Brussels 20 April 2023
Animalh April ealthEurope, FECAVA, FVE press release
Animal vaccines play an important role in animal health management, but this World Animal Vaccination Day we want to draw attention to the multiple ways in which animal vaccines protect our health and our environment.
Vaccination protects against disease transmission amongst animals or people. This means our pets can safely provide companionship in our homes, and in the case of farm animals, it can help to protect people against food-borne illnesses. Protecting against disease through vaccination also means less food or animal losses, better welfare, and therefore more efficient and sustainable food production.
Speaking for the companion animal veterinary federation in Europe, FECAVA President Denis Novak stated, “With rising debates about human vaccination, most pet owners are now wondering if it is safe to vaccinate their dogs and cats. The short answer is: yes! The benefits of vaccinations can be summarised as vaccines help prevention of many serious and lethal diseases; can help protect humans from infections such as Rabies and Leptospirosis; assurance of geographical law compliance; pet vaccination is a cost-effective option compared to treatment of any infectious diseases in pets.”
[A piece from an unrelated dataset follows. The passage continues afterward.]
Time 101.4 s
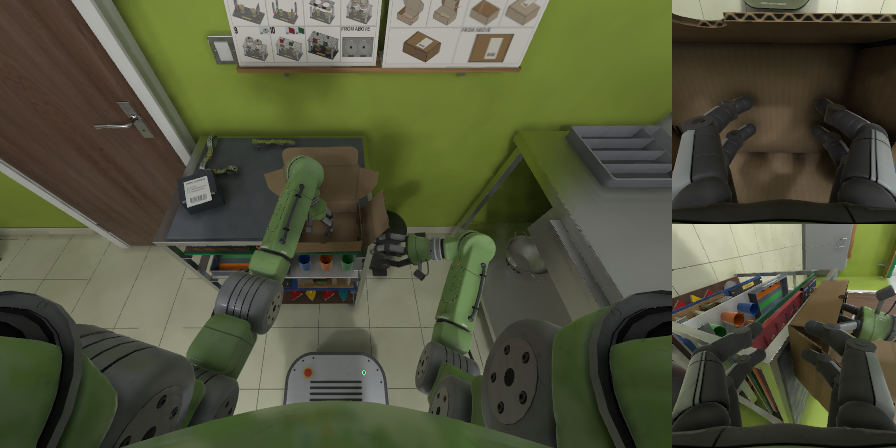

FVE President, Rens van Dobbenburgh, speaking on behalf of the Federation of Veterinarians in Europe said: “Vaccination is a cornerstone of preventive healthcare and one of the most cost-effective ways of maintaining animal health, longevity, and quality of life. Many animal vaccinations also serve a public health function by forming a barrier against zoonotic diseases affecting animals and humans. It is important to continue to raise awareness on animal vaccination.”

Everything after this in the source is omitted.